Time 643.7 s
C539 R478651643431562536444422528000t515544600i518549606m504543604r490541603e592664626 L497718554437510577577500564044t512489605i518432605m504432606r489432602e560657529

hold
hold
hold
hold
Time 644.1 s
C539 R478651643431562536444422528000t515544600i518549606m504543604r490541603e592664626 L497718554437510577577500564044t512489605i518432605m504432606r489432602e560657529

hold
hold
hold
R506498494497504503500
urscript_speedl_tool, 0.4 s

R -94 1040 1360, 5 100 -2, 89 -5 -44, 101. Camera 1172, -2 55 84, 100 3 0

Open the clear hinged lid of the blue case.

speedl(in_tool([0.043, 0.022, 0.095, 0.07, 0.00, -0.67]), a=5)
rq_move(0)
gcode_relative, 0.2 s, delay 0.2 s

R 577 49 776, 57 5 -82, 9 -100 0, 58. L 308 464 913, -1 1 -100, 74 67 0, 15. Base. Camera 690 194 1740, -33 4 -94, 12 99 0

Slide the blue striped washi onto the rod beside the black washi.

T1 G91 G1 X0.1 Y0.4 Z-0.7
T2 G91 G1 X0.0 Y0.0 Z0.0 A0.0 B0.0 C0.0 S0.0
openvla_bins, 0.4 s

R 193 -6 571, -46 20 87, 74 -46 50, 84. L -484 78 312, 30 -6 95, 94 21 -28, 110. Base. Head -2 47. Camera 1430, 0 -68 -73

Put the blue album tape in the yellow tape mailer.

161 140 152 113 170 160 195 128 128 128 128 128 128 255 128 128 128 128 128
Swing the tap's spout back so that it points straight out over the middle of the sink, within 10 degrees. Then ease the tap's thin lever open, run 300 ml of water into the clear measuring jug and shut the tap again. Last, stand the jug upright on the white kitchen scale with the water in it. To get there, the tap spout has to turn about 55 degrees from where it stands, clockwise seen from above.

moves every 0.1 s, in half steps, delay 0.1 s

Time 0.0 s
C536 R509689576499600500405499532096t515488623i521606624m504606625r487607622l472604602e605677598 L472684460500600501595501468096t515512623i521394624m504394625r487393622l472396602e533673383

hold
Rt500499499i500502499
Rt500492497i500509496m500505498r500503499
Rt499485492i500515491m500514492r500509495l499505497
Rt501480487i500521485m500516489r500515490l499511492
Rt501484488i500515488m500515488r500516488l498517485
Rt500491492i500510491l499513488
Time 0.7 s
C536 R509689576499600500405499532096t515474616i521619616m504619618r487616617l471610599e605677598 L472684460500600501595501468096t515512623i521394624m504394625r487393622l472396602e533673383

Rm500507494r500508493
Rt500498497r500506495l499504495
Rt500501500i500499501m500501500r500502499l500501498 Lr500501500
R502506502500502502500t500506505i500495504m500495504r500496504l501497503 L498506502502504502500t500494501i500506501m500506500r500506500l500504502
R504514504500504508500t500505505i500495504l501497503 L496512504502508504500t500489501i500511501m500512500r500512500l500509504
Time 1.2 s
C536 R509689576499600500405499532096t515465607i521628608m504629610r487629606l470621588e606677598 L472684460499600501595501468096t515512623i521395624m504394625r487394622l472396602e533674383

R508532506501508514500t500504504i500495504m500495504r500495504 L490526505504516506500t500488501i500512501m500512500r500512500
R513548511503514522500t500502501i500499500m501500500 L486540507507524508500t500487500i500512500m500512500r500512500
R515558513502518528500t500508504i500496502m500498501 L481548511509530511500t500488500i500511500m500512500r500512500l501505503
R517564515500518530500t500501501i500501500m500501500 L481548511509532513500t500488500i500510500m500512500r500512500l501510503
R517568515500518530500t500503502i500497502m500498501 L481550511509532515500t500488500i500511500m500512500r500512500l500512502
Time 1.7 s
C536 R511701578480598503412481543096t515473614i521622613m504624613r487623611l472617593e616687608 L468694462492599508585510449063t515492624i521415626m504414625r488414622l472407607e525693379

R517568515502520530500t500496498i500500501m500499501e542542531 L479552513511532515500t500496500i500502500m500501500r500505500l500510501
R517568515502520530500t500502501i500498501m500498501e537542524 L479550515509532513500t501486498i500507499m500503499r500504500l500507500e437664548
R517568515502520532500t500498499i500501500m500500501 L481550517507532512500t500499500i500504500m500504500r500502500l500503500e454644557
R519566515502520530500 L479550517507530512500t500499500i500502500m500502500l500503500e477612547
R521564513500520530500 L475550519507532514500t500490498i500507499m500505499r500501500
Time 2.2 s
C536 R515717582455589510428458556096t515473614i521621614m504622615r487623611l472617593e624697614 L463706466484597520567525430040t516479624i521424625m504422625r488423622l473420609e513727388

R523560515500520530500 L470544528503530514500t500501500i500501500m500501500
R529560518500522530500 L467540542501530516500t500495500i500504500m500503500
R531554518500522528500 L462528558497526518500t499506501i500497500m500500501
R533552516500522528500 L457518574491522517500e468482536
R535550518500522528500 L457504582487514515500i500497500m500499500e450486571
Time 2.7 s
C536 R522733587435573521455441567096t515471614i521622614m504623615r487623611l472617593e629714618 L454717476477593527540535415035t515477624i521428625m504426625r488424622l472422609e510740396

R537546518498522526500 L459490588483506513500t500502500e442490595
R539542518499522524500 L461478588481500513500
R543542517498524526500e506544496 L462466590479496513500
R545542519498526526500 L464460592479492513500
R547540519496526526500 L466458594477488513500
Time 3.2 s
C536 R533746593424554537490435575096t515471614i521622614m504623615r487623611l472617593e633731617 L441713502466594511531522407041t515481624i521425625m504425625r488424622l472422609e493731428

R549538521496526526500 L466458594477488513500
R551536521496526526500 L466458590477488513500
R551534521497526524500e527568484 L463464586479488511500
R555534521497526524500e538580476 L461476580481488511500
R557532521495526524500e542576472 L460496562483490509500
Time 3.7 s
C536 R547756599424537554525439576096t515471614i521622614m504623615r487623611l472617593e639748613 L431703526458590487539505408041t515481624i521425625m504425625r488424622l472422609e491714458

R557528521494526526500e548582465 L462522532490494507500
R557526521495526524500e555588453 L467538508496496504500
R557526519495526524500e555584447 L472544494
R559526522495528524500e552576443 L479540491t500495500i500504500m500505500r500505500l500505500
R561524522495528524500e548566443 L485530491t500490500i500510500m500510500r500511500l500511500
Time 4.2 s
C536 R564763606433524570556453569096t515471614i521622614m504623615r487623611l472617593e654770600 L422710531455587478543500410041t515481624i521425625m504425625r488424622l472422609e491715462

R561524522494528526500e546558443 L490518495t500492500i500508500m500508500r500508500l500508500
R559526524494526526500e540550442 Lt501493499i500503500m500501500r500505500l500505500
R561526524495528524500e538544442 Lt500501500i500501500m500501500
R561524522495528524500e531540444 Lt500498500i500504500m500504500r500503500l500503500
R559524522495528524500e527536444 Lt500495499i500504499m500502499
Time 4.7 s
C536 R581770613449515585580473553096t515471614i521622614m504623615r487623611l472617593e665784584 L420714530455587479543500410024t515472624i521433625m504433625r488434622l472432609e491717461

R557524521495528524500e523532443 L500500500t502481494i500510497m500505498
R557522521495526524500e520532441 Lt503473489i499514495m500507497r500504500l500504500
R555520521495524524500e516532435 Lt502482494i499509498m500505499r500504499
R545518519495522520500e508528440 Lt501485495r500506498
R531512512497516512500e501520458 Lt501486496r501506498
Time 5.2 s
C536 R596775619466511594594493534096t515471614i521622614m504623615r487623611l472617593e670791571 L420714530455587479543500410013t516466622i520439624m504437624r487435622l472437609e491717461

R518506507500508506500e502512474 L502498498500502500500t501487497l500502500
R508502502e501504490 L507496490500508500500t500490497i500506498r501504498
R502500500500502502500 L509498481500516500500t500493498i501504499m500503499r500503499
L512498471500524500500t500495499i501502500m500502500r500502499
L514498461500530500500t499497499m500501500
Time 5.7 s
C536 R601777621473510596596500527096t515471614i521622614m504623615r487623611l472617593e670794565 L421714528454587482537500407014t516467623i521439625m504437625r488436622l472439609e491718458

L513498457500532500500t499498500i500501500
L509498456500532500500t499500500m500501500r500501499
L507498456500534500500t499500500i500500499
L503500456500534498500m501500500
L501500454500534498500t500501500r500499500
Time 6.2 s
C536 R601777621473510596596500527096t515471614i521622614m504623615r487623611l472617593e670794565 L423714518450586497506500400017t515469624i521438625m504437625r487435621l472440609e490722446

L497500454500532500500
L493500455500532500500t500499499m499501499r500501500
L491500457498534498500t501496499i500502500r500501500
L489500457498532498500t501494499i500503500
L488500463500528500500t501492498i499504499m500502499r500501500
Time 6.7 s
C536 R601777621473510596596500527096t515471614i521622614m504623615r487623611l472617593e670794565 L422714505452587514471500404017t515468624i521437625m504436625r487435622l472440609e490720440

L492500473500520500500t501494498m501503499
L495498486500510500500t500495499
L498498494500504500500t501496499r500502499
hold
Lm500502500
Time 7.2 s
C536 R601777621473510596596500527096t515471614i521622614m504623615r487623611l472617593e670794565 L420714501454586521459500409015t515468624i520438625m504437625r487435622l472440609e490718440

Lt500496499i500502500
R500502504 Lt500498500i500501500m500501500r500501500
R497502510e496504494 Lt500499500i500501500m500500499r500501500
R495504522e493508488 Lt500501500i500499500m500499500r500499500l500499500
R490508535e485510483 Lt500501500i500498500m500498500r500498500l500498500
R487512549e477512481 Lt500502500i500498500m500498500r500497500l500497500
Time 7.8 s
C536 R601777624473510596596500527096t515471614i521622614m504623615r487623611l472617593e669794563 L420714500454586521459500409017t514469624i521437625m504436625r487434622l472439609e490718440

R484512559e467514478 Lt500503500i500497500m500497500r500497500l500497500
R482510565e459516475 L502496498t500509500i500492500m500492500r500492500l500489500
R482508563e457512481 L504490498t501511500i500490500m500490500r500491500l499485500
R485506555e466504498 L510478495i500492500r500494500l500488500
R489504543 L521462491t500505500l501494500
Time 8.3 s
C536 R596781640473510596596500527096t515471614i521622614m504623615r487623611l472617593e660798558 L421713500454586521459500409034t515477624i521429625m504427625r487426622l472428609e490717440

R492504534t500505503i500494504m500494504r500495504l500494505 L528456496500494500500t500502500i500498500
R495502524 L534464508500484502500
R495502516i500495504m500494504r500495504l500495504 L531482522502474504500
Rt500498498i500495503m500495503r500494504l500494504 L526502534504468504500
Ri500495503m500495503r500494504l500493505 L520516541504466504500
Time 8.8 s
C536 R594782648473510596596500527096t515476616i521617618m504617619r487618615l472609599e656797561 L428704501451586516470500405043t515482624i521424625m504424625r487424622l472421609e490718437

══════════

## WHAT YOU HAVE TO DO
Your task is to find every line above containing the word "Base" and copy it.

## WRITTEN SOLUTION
R 577 49 776, 57 5 -82, 9 -100 0, 58. L 308 464 913, -1 1 -100, 74 67 0, 15. Base. Camera 690 194 1740, -33 4 -94, 12 99 0
R 193 -6 571, -46 20 87, 74 -46 50, 84. L -484 78 312, 30 -6 95, 94 21 -28, 110. Base. Head -2 47. Camera 1430, 0 -68 -73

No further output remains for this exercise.